Preferring to remain anonymous, he donated money through a family member to the proprietor of the center to build a block of four classrooms.

“The philanthropist said he had heard that children were learning to read and write and wanted them to do so in a safe and conducive environment. We are very grateful to the Initiative for starting something good in this community,” Adamu says.

The four-block of classrooms is nearing completion and will accommodate 180 learners in the next round of enrollment to be conducted by the project into Non-Formal Learning Centers beginning in July, 2017.

Earlier in January, the Northern Education Initiative Plus trained learning facilitators and Center Based Management Committees on promoting safety in the centers. They learnt how to advocate to communities to provide basic facilities in the centers that encourage learners to remain to complete lessons.

After the training, the Center Based Management Committee Chairman of Islamiya Garufe Dinawa Non-Formal Learning Center, Ahmad Abubakar Dinawa returned to his center in Wurno local government of Sokoto state to mobilize other members of the committee to make the center more conducive for learners.

After enlightening other members on the importance of safe learning environments, they jointly decided to embark on small projects within the center.

“The committee fenced the center, constructed two classrooms and two toilets. We also bought a container to store drinking water and bought bags for the children to keep their books. The children were happy coming because they were learning but now they are happier learning in a more conducive environment,” Dinawa says.

The committee also built additional classrooms and hired learning facilitators to teach other children who were not enrolled under the Initiative but were equally interested in learning.

“Initially we were donating voluntarily to pay the facilitators but the local government authority heard and decided to take that responsibility,” Dinawa says.

He stresses that the community wants to be more politically relevant and education is the answer. “There was a time when someone from another community was elected as councilor because there was no one who could run for that office here.
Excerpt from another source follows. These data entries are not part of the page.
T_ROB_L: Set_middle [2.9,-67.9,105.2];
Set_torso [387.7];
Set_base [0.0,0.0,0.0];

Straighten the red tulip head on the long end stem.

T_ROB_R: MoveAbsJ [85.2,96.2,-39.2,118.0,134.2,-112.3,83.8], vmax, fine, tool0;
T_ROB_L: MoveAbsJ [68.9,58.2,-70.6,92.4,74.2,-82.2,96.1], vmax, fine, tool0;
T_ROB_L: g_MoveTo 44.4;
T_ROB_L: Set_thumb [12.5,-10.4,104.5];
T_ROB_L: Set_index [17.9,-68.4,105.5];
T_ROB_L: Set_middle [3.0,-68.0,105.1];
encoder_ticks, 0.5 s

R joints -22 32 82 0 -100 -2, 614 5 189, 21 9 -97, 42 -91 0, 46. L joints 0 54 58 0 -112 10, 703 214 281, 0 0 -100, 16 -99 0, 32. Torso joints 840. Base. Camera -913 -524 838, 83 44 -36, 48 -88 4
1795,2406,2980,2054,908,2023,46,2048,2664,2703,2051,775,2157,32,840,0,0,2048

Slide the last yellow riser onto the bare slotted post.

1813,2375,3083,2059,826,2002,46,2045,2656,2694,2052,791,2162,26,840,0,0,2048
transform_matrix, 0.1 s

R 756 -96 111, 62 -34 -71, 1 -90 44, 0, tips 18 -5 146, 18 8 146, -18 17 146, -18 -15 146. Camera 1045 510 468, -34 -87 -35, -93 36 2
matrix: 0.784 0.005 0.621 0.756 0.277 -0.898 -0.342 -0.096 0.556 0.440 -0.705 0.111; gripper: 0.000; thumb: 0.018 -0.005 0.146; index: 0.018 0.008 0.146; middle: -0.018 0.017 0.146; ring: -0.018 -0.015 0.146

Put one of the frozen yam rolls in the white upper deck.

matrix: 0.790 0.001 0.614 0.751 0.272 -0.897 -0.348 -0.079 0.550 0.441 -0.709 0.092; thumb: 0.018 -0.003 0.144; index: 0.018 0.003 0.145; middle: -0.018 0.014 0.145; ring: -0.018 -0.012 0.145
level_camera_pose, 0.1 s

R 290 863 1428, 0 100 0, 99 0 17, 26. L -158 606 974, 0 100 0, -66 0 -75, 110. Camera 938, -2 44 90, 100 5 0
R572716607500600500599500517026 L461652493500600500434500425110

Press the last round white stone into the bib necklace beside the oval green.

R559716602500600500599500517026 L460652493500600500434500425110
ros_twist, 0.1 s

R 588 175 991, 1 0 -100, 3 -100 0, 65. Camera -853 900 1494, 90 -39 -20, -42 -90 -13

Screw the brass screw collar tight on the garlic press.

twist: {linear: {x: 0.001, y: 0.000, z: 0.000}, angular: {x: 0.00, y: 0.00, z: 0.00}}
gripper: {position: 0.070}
We can only stop that from happening if we educate our children,” he adds.

In addition to learning literacy and numeracy skills, the Initiative also offers vocational skills at the learning centers. This is so boys and girls who may decide not to further their education after the program ends, have a skill to remain self-reliant.

Young girls in Mashema Arewa Non-Formal Learning Center located in Itas Gadau local government of Bauchi state have been taken off the streets by their parents and are now acquiring new skills making beads, knitting and sewing.

“Our children were roaming the streets but now they are learning to read and write and also have a skill that could possibly become a business. They could use it to support their families,” says Magaji Abubakar, Chairman of the Center Based Management Committee

Azimi Abba is the proprietor of the center. She volunteered her house to be used as a learning center because she was worried by the number of girls in the community who had dropped out of school. When the Federation of Muslim Women’s Associations in Nigeria, a local organization managing the center as a partner of the project asked to use her home, she accepted.

“So we mobilized traditional leaders and community members to talk to parents to release 45 girls to come and learn at the center. With the bead making they have learnt to make earrings, necklaces and bracelets and they have learnt to sew gowns, wrapper and blouse. They also knit sweaters for children to wear during the cold,” says Abba.

The Center Based Management Committee managing the center provided the materials used to learn these skills and proceeds made from selling their products are invested back into the center to buy more items.

Magaji Abubakar is the Chairman of the committee. He says learning these skills has improved the attitude of the girls in the community.

“Our children were roaming the streets but now they are learning to read and write and also have a skill that could possibly become a business. They could use it to support their families,” he says.